El problema de la THS
La terapia hormonal sustitutiva (THS) es eficaz para las mujeres menopáusicas cuyos ovarios han dejado de producir estrógeno. Pero en las mujeres perimenopáusicas, los ovarios aún producen estrógeno ,de manera errática, pero a menudo en niveles altos,. Las dosis estándar de THS, explicó Lumsden, «pueden verse superadas por la propia producción hormonal de la mujer», causando potencialmente sangrados anormales y otras complicaciones.

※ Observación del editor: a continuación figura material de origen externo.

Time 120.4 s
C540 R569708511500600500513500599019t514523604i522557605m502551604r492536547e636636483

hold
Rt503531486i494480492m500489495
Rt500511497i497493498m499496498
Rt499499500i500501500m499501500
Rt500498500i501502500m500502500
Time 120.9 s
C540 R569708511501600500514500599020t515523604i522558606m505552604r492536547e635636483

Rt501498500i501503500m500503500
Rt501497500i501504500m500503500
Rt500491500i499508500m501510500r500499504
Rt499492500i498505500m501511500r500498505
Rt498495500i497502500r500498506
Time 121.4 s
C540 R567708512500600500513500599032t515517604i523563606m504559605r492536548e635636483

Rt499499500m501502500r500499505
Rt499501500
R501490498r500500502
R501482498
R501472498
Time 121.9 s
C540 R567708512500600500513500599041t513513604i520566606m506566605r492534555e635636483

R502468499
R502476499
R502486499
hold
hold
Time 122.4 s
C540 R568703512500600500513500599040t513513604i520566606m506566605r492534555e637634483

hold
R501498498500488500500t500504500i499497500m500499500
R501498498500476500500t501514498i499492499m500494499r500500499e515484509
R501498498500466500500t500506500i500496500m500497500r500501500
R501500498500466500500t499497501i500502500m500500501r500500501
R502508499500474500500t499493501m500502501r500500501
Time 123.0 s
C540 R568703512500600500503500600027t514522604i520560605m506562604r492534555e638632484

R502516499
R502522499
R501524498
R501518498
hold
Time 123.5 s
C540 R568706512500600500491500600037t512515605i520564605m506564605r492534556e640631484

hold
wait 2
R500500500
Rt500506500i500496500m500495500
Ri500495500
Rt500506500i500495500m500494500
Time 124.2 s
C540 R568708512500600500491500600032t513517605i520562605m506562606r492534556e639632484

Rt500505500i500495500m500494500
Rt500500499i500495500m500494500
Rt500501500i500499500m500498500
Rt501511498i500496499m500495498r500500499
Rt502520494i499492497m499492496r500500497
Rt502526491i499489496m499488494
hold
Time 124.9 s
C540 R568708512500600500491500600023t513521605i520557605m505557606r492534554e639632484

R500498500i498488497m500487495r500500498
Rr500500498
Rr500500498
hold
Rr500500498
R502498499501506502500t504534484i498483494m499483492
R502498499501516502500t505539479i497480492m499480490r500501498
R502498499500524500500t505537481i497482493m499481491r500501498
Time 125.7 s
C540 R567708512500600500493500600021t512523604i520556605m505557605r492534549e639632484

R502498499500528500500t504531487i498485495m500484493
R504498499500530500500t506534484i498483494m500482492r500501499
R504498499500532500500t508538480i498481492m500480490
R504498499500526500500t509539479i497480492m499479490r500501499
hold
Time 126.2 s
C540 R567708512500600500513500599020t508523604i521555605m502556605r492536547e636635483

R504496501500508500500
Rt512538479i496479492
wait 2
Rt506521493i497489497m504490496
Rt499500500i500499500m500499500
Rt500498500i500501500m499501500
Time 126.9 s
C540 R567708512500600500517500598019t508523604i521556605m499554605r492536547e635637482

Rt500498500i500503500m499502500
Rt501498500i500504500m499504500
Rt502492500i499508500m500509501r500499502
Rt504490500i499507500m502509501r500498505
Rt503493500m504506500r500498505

Paula Briggs, expresidenta de la Sociedad Británica de la Menopausia, describió el actual impulso a favor de la THS como «casi sectario». La preocupación es que mujeres que no la necesitan están exigiendo recetas basadas en tendencias de redes sociales en lugar de una evaluación médica.
Suplementos sin evidencia
Los suplementos de testosterona comercializados para la perimenopausia son una preocupación particular. Lumsden señaló que las pacientes que tomaban estos suplementos no mostraban aumento en los niveles de testosterona en sangre. «Sea lo que sea que están tomando, no es testosterona», dijo.
En términos más amplios, el artículo advierte que la etiqueta de perimenopausia puede ocultar otras afecciones graves. Hamzelou describe su propia experiencia de dolor pélvico que inicialmente atribuyó a la perimenopausia ,resultó ser endometriosis, una afección que la THS puede empeorar,.
El panorama general
El artículo no sostiene que los síntomas de la perimenopausia sean irreales ni que las mujeres deban sufrir en silencio. Más bien, advierte que una narrativa única promovida por intereses comerciales ,empresas de suplementos, clínicas privadas e influencers, puede llevar a las mujeres a exigir tratamientos que no necesitan y a pasar por alto diagnósticos que sí tienen.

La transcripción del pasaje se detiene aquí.